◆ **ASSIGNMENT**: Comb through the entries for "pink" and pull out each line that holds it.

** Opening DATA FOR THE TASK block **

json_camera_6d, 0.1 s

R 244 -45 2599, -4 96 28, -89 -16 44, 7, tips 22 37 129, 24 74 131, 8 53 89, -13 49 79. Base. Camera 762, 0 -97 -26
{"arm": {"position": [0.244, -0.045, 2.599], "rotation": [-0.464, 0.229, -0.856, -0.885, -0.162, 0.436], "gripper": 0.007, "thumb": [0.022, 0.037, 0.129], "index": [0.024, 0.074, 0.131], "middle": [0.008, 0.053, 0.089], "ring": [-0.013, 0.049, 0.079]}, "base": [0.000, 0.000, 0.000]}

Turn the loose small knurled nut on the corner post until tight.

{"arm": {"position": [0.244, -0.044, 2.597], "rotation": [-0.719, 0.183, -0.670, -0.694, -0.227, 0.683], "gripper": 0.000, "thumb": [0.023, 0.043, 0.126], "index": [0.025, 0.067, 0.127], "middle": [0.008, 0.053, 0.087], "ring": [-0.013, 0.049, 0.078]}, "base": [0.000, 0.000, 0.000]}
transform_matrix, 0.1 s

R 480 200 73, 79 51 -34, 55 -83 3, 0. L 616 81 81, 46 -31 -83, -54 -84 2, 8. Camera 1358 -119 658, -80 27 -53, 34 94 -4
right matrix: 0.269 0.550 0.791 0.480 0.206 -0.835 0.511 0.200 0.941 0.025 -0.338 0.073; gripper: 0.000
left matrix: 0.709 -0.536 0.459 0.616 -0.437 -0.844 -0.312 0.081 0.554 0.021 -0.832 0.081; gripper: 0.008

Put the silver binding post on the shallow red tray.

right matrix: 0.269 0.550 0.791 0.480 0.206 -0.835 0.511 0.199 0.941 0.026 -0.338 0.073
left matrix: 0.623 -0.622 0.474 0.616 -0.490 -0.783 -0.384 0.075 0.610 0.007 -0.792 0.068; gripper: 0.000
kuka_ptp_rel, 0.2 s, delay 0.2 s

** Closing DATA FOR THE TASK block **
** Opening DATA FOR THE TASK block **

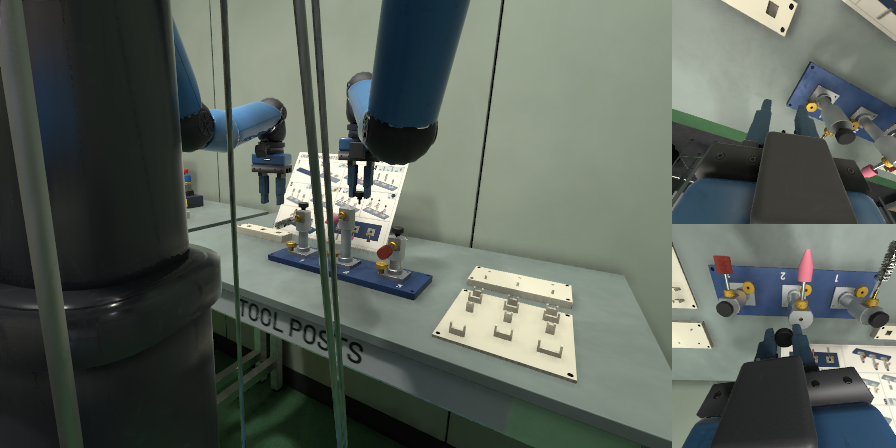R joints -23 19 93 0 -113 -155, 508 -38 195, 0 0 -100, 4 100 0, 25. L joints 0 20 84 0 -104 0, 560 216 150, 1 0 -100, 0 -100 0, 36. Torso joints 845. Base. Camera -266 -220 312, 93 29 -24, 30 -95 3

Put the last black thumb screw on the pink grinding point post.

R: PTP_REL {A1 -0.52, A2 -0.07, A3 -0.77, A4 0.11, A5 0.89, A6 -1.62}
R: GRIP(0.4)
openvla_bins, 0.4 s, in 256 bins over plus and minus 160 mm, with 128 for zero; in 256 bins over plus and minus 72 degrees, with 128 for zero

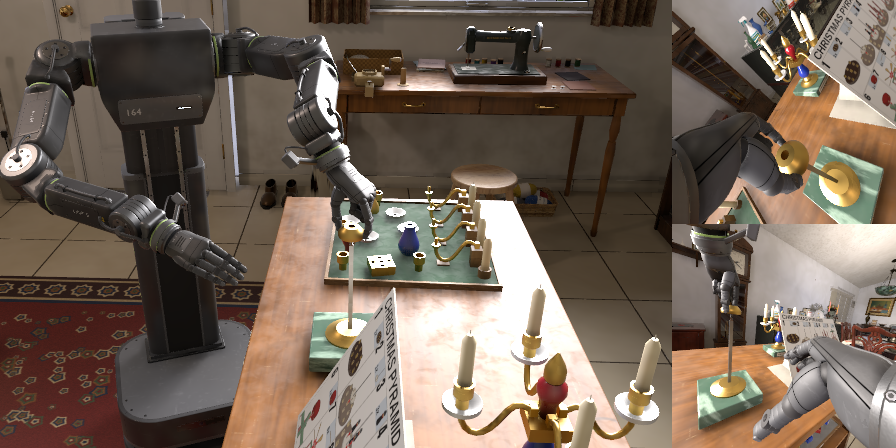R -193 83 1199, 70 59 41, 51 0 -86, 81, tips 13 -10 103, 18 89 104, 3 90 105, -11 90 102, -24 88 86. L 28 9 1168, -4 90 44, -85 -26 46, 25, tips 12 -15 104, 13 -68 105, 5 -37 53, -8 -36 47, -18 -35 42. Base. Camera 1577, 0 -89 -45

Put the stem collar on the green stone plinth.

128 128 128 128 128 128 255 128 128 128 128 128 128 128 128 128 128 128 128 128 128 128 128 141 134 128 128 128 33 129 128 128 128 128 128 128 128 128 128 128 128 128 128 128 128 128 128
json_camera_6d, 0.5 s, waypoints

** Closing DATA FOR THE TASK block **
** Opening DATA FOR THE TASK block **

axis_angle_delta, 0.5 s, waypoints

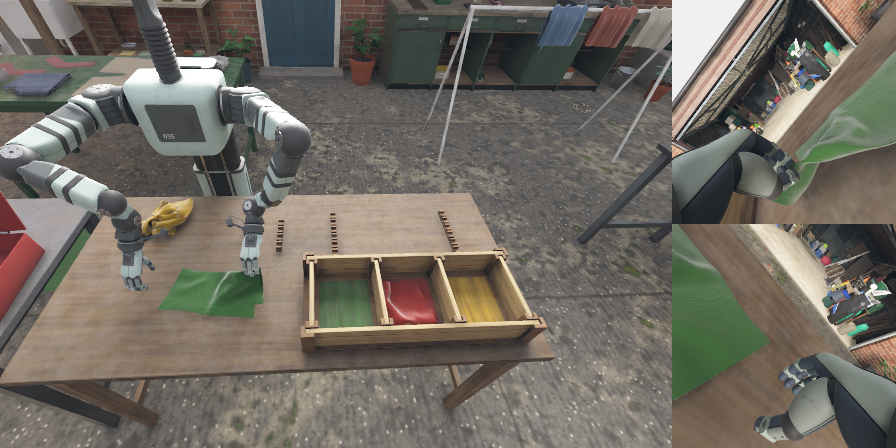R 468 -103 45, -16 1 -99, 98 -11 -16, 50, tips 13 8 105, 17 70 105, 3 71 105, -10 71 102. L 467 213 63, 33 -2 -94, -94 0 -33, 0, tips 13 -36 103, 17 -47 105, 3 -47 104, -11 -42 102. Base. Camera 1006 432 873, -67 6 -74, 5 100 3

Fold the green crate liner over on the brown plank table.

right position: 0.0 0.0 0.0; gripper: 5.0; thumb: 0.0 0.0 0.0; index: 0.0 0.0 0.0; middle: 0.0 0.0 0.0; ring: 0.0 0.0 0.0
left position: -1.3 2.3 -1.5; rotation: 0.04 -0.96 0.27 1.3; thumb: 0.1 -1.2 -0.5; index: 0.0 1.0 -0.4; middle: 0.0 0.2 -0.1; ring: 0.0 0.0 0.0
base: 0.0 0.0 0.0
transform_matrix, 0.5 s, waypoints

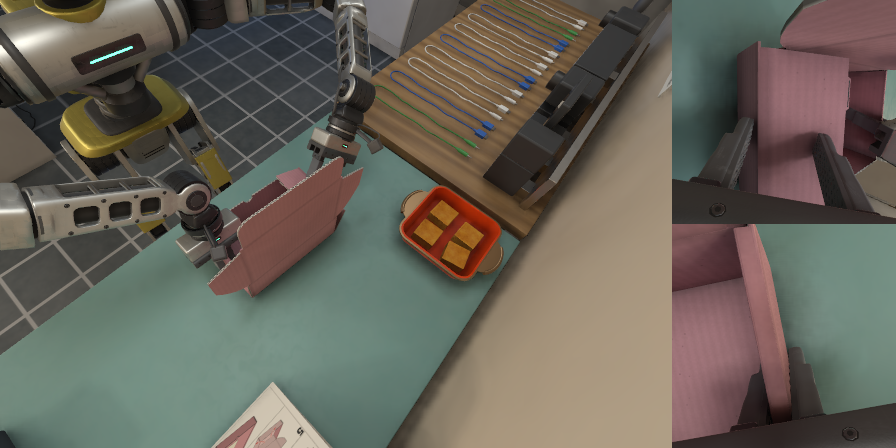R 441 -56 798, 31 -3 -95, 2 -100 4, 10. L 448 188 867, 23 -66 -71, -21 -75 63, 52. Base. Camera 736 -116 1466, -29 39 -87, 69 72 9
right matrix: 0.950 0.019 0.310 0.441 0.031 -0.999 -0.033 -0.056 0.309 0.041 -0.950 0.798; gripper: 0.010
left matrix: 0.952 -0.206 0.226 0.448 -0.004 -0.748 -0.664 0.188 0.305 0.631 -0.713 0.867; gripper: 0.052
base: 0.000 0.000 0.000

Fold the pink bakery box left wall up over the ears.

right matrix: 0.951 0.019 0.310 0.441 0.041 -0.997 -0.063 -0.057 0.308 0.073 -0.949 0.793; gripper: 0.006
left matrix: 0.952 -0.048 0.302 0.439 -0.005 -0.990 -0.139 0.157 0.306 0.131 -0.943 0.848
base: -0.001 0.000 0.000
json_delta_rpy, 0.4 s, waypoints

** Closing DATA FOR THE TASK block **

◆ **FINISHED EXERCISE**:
Put the last black thumb screw on the pink grinding point post.
Fold the pink bakery box left wall up over the ears.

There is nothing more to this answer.